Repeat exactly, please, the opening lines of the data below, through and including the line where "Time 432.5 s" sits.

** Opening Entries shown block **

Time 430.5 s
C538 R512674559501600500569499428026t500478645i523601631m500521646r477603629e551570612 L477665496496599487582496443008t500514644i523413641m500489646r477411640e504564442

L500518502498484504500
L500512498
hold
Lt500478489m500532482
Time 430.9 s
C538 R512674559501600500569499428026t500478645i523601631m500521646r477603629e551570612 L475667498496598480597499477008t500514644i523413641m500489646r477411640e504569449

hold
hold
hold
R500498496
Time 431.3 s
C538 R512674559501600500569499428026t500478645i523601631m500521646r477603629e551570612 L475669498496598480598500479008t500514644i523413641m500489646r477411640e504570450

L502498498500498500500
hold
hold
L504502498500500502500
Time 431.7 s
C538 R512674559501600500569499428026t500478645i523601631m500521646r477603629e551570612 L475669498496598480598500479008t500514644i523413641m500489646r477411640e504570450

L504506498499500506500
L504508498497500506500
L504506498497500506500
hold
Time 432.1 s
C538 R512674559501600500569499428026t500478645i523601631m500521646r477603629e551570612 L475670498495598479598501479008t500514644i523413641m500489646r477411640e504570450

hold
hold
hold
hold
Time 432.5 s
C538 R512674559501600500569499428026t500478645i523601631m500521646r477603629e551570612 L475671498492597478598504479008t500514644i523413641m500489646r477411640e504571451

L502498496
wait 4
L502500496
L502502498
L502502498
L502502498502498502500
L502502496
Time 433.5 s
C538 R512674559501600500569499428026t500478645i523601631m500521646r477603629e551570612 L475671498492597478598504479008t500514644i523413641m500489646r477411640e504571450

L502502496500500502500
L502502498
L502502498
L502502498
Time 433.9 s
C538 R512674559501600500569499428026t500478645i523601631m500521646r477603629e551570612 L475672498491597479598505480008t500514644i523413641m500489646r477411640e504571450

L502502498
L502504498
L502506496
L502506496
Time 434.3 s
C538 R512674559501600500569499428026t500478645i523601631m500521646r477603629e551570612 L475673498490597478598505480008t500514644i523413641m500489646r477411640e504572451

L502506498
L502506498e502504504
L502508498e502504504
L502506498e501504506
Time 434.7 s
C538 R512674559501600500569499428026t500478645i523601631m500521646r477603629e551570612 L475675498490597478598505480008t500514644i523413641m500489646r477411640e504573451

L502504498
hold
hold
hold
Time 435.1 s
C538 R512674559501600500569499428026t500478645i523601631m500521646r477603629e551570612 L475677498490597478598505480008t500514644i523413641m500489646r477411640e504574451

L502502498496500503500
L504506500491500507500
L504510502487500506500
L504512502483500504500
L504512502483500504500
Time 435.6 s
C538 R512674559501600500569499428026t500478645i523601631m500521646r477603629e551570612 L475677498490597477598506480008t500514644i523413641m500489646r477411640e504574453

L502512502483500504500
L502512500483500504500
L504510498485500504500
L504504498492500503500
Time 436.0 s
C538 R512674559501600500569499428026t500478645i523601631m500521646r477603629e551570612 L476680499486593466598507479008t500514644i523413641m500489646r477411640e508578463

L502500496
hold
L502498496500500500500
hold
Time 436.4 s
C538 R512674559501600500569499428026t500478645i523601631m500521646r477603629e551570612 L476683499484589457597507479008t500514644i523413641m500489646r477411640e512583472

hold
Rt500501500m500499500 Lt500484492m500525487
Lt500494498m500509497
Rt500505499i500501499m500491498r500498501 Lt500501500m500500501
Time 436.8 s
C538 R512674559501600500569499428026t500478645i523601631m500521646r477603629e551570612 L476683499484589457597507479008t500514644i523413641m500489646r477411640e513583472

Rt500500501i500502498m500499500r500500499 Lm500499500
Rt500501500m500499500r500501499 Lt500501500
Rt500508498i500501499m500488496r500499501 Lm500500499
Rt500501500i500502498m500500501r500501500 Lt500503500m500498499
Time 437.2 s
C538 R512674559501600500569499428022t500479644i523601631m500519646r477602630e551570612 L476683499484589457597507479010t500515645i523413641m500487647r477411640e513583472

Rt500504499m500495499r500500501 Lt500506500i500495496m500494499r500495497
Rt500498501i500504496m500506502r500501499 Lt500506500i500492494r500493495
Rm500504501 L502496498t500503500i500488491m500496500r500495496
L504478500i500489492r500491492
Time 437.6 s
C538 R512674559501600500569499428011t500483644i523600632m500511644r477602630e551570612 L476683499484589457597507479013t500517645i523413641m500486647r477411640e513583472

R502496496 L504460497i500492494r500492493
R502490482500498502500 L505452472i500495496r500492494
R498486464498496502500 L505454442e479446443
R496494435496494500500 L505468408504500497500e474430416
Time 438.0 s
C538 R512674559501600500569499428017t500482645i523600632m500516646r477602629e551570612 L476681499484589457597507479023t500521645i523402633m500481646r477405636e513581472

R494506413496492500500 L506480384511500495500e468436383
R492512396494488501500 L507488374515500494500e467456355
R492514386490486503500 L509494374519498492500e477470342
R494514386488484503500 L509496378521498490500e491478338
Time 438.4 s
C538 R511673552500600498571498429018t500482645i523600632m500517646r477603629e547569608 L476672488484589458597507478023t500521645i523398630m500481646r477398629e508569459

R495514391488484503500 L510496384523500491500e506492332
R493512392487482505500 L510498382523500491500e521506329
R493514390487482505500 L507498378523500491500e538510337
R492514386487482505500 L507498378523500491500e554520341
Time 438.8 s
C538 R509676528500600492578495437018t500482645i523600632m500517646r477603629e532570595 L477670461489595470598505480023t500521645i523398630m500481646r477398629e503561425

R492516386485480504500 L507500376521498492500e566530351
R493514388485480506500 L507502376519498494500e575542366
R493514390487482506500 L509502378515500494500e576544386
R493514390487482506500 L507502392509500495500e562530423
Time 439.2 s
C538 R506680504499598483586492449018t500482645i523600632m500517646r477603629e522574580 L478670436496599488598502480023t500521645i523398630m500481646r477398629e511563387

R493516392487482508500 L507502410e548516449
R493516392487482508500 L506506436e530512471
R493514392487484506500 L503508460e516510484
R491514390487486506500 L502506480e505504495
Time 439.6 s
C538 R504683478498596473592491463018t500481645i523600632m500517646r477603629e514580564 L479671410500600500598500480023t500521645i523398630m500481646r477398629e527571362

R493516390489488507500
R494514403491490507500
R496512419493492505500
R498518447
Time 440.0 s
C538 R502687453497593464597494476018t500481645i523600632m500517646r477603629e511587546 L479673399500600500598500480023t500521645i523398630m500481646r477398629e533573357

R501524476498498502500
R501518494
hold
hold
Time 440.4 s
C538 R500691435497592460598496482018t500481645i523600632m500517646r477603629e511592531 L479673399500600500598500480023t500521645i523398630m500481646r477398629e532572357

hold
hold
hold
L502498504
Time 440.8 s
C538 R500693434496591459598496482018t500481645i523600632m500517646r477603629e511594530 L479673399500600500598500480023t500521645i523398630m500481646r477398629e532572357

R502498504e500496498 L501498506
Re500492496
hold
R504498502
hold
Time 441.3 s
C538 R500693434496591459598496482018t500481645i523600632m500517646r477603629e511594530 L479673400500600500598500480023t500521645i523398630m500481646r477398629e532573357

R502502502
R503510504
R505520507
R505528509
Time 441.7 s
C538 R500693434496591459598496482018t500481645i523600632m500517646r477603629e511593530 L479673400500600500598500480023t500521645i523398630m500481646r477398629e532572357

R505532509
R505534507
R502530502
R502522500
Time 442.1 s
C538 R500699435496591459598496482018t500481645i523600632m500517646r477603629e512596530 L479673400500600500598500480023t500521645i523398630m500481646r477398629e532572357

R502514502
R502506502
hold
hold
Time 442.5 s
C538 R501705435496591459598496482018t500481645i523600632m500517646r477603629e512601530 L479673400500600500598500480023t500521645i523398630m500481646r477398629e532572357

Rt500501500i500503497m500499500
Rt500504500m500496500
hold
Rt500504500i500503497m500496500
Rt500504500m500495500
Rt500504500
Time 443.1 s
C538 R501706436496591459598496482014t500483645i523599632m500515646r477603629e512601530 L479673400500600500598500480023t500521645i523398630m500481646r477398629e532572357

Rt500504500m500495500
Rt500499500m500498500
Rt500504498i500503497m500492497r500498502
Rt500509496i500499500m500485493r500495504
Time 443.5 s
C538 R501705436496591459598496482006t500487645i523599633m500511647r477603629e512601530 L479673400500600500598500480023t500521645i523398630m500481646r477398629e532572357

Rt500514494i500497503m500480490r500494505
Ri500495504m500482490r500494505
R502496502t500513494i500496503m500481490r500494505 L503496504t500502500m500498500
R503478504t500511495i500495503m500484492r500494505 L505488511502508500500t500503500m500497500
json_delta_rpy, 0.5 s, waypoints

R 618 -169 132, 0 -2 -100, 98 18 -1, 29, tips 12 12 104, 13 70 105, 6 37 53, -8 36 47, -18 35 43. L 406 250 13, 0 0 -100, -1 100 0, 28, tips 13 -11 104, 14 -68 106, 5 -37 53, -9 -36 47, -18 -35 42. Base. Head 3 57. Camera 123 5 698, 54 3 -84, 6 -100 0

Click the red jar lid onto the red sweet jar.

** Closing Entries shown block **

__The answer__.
Time 430.5 s
C538 R512674559501600500569499428026t500478645i523601631m500521646r477603629e551570612 L477665496496599487582496443008t500514644i523413641m500489646r477411640e504564442

L500518502498484504500
L500512498
hold
Lt500478489m500532482
Time 430.9 s
C538 R512674559501600500569499428026t500478645i523601631m500521646r477603629e551570612 L475667498496598480597499477008t500514644i523413641m500489646r477411640e504569449

hold
hold
hold
R500498496
Time 431.3 s
C538 R512674559501600500569499428026t500478645i523601631m500521646r477603629e551570612 L475669498496598480598500479008t500514644i523413641m500489646r477411640e504570450

L502498498500498500500
hold
hold
L504502498500500502500
Time 431.7 s
C538 R512674559501600500569499428026t500478645i523601631m500521646r477603629e551570612 L475669498496598480598500479008t500514644i523413641m500489646r477411640e504570450

L504506498499500506500
L504508498497500506500
L504506498497500506500
hold
Time 432.1 s
C538 R512674559501600500569499428026t500478645i523601631m500521646r477603629e551570612 L475670498495598479598501479008t500514644i523413641m500489646r477411640e504570450

hold
hold
hold
hold
Time 432.5 s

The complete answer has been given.